Minisymposium
MS4E - In Situ Coupling of Simulations and AI/ML for HPC: Software, Methodologies, and Applications - Part II
Replay
Session Chair
Description
Motivated by the remarkable success of artificial intelligence (AI) and machine learning (ML) in the fields of computer vision and natural language processing, over the last decade there has been a host of successful applications of AI/ML to a variety of scientific domains. In most cases, the models are trained using the traditional offline (or post hoc) approach, wherein the training data is produced, assembled, and curated separately before training is deployed. While more straightforward, the offline training workflow can impose some important restrictions to the adoption of ML models for scientific applications. To solve these limitations, in situ (or online) ML approaches, wherein ML tasks are performed concurrently to the ongoing simulation, have recently emerged as an attractive new paradigm. In this minisymposium, we explore novel approaches to enable the coupling of state-of-the-art simulation codes with different AI/ML techniques. We discuss the open-source software libraries that are being developed to solve the software engineering challenges of in situ ML workflows, as well as the methodologies adopted to scale on modern HPC systems and their applications to solve complex problems in different computational science domains.
Presentations
In situ AI/ML workflows, in which ML tasks are coupled to an ongoing simulation, are an attractive new paradigm for developing robust and predictive surrogate models for accelerating time to science by steering simulation ensembles and replacing expensive computations. In the world of high performance computing (HPC), these workflows require scalable and efficient solutions to integrate the rapidly evolving ecosystem of ML frameworks with traditional simulation codes by transferring large volumes of data between the various components. To address these issues, several libraries have recently emerged from groups in industry, academia, and national labs. In this talk, we introduce SimAI-Bench – a new tool for benchmarking and comparing the performance of different coupled simulation and AI/ML workflows on current and future HPC systems. In particular, the talk will focus on workflows for in situ training of graph neural network (GNN) surrogate models from ongoing computational fluid dynamic (CFD) simulations, requiring the transfer of training data between the two components. We will discuss how different open-source libraries enable such workflows and compare their data transfer performance and scaling efficiency on the Aurora supercomputer at the Argonne Leadership Computing Facility.

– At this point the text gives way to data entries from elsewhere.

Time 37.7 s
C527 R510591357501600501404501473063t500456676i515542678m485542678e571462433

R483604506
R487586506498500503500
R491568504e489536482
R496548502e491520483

Graph neural networks (GNNs) have shown considerable promise in accelerated mesh-based modeling for applications like fluid dynamics, where models must be compatible with unstructured grids for practical simulation capability in complex geometries. To realize the vision of robust mesh-based modeling, however, the question of scalability to large graph sizes (O(10M) nodes and beyond) must be addressed, particularly when interfacing with unstructured data produced by high-fidelity computational fluid dynamics (CFD) codes. As such, we focus on the development of a distributed GNN that relies on novel alterations to the baseline message passing layer to facilitate scalable operations with consistency. Here, consistency refers to the fact that a GNN trained and evaluated on one rank is arithmetically equivalent to evaluations on multiple ranks. Demonstrations are performed in the context of in-situ coupling of GNNs with NekRS, an exascale CFD code, using the Polaris supercomputer at the Argonne Leadership Computing Facility. The crux of the NekRS-GNN approach is to show how the same CFD domain-decomposition strategy can be linked to the distributed GNN training and inference routines. Emphasis is placed on two modeling applications: (1) developing surrogates for unsteady fluid dynamics forecasts, and (2) mesh-based super-resolution of turbulent flows.
Deep learning has shown promise in reducing computational cost or as an alternative method for modeling physical phenomena for a broad range of scientific applications. In these domains, the data sources are numerical simulation programs typically implemented in C, C++, or still often, Fortran. This is in contrast to popular deep learning frameworks that users interact with using Python. A source of friction that often arises is how to efficiently couple the simulation program with the DL framework for training or inference.
In this talk, we discuss TorchFort, a library for online DL training and inference implemented with LibTorch, the C++ backend used by PyTorch. This library can be invoked directly from Fortran/C/C++, enabling transparent sharing of data arrays from the simulation program to the DL framework, all contained within the simulation process. We will talk about the library design and some implementation examples to present opportunities this tight coupling presents for DL applications.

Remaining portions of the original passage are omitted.